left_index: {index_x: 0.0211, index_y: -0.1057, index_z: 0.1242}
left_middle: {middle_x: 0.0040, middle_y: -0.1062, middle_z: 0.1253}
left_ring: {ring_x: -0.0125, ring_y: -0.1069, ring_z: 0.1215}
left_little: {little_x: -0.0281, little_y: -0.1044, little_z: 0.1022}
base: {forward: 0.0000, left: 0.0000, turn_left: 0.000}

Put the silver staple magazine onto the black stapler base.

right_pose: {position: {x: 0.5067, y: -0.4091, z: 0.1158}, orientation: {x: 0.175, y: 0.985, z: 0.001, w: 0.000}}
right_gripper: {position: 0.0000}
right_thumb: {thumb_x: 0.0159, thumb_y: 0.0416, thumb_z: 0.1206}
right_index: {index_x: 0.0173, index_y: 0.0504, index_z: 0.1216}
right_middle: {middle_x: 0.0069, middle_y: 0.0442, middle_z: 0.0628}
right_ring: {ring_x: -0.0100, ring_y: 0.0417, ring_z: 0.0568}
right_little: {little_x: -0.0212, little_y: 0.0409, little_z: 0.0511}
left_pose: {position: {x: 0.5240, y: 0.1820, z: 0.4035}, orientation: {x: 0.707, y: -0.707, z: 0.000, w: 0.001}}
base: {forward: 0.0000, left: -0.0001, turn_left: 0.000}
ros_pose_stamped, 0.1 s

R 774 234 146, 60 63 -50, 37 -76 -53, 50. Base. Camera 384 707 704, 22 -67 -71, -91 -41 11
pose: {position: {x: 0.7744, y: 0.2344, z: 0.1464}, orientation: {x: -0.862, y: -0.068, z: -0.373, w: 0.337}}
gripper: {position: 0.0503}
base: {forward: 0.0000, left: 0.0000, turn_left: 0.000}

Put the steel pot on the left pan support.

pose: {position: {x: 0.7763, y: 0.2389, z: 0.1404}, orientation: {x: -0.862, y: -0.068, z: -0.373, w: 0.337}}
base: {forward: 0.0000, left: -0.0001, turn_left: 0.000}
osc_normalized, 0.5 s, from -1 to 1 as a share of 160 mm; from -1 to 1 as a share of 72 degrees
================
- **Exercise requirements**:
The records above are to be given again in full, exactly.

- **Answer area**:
left_index: {index_x: 0.0211, index_y: -0.1057, index_z: 0.1242}
left_middle: {middle_x: 0.0040, middle_y: -0.1062, middle_z: 0.1253}
left_ring: {ring_x: -0.0125, ring_y: -0.1069, ring_z: 0.1215}
left_little: {little_x: -0.0281, little_y: -0.1044, little_z: 0.1022}
base: {forward: 0.0000, left: 0.0000, turn_left: 0.000}

Put the silver staple magazine onto the black stapler base.

right_pose: {position: {x: 0.5067, y: -0.4091, z: 0.1158}, orientation: {x: 0.175, y: 0.985, z: 0.001, w: 0.000}}
right_gripper: {position: 0.0000}
right_thumb: {thumb_x: 0.0159, thumb_y: 0.0416, thumb_z: 0.1206}
right_index: {index_x: 0.0173, index_y: 0.0504, index_z: 0.1216}
right_middle: {middle_x: 0.0069, middle_y: 0.0442, middle_z: 0.0628}
right_ring: {ring_x: -0.0100, ring_y: 0.0417, ring_z: 0.0568}
right_little: {little_x: -0.0212, little_y: 0.0409, little_z: 0.0511}
left_pose: {position: {x: 0.5240, y: 0.1820, z: 0.4035}, orientation: {x: 0.707, y: -0.707, z: 0.000, w: 0.001}}
base: {forward: 0.0000, left: -0.0001, turn_left: 0.000}
ros_pose_stamped, 0.1 s

R 774 234 146, 60 63 -50, 37 -76 -53, 50. Base. Camera 384 707 704, 22 -67 -71, -91 -41 11
pose: {position: {x: 0.7744, y: 0.2344, z: 0.1464}, orientation: {x: -0.862, y: -0.068, z: -0.373, w: 0.337}}
gripper: {position: 0.0503}
base: {forward: 0.0000, left: 0.0000, turn_left: 0.000}

Put the steel pot on the left pan support.

pose: {position: {x: 0.7763, y: 0.2389, z: 0.1404}, orientation: {x: -0.862, y: -0.068, z: -0.373, w: 0.337}}
base: {forward: 0.0000, left: -0.0001, turn_left: 0.000}
osc_normalized, 0.5 s, from -1 to 1 as a share of 160 mm; from -1 to 1 as a share of 72 degrees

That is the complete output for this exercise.